The move was widely embraced by business leaders and the broader public in the view that freeing him would inject a competitive boost into the economy. A powerhouse corporation with dozens of affiliates, Samsung is among a group of family controlled conglomerates that dominate economic life in South Korea. So pivotal are these businesses that many tycoons convicted of white color crimes have been pardoned to help limit the economic fallout from the absence of key executives.
But such special treatment, as well as the cozy relationship between top business and government officials, has also drawn public outcry from anti-corruption reformers and political opponents. Moon Jae-in, the former president of South Korea, vowed to combat the outsized influence of family-owned conglomerates after his 2017 election. But it was under his administration that Lee was first released from prison last year, highlighting the political popularity of extending such forgiveness in the name of economic necessity.

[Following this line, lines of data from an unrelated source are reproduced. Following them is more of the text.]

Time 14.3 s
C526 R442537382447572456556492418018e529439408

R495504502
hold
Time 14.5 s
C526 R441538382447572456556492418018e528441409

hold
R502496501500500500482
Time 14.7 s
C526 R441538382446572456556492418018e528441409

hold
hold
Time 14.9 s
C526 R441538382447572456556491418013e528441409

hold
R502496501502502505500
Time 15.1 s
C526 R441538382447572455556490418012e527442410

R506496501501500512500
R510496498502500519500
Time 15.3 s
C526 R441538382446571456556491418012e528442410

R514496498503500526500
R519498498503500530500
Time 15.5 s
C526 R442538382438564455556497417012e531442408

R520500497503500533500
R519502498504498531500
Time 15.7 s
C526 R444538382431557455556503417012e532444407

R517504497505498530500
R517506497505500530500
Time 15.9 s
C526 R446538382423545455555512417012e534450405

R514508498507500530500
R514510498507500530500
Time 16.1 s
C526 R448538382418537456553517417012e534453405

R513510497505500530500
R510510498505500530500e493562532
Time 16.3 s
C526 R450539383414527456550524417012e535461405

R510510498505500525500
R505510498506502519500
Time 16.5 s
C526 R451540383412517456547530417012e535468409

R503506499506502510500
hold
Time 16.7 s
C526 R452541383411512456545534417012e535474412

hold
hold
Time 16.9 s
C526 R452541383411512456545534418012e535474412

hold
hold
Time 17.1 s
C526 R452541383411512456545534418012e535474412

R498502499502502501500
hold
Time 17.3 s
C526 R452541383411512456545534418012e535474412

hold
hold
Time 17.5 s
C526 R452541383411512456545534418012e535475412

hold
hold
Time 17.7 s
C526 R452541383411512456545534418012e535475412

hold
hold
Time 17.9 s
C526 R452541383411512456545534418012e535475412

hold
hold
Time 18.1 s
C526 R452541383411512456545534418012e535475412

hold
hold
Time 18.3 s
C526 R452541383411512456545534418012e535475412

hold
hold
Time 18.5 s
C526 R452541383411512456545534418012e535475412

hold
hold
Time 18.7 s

Samsung’s size and influence underscores its importance to the South Korean economy: An estimated 5 million of its citizens own shares of Samsung, whose sprawling operations span not just popular mobile phones and electronics but the building of roads and oil rigs, operating hotels and amusement parks and selling insurance. The do-everything monolith also is the largest of the country’s chaebol — the Korean term for family-controlled corporate groups that were jump-started with government support — contributing more than 10 percent of South Korea’s gross domestic product. It made about 77.2 trillion South Korean won in the second quarter of 2022, or about $59 billion. It has a market capitalization of more than $300 billion.
Lee’s actions played into a sensational corruption scandal that came to be known as “Choi-gate” after a presidential aide involved. The became the subject of candlelight vigils starting in 2016 and gaining steam in 2017.
Samsung was accused of paying or promising to pay the equivalent of $38 million in return for government support for the merger of two subsidiaries, while Lee and four former Samsung executives were convicted of paying bribes totaling $6.4 million, including paying for equestrian training for Choi’s daughter. The merger was eventually approved.
Lee was found guilty of bribery, embezzlement, illegally moving assets overseas, concealing criminal proceeds and perjury.
“I am deeply grateful for the opportunity to make a new start,” Lee said in a statement following the announcement of the pardon. “I will work hard to fulfill my responsibility as an entrepreneur,” he said.
Recent polling showed overwhelming support for the pardon, with more than three-quarters of the South Korean public backing it.
“In a bid to overcome the economic crisis by revitalizing the economy, Samsung Electronics vice chairman Lee Jae-yong, whose suspended prison term ended recently, will be reinstated,” the South Korean government said in a statement, reported by the Financial Times.
The pardon marks the latest chapter for the powerful Lee family. Several of its members have been implicated in corruption schemes, often involving Samsung, only to be let off the hook.
Lee’s father, the late Lee Kun-hee, also received a presidential pardons following separate convictions, one for bribery and then tax evasion.
He too was pardoned, in 1997, for bribing a former president. The second occurred in 2008, after a company official said the company kept a secret stash of funds to bribe government officials, prosecutors, judges and politicians.
Prosecutors could not prove bribery in that case, but did indict Lee on tax evasion for hiding money in stock accounts under the names of his aides. That conviction forced him to step down from his leadership post, but he retook the helm two years later so he could work on a lobbying campaign that brought the 2018 Winter Olympics to PyeongChang. The older Lee passed the reins of the company to his son after he was incapacitated by a 2014 heart attack.
President Yoon Suk-yeol, who was sworn in earlier this year, is a first-time politician and former prosecutor general who began his five-year term as the nation faces an array of economic challenges: soaring housing prices, deepening income inequality and the reverberations of the coronavirus pandemic.
Yoon, 61, must also work alongside a parliament controlled by the opposing party, governing over a divided electorate that voted him into office with the narrowest margin in the country’s democratic history.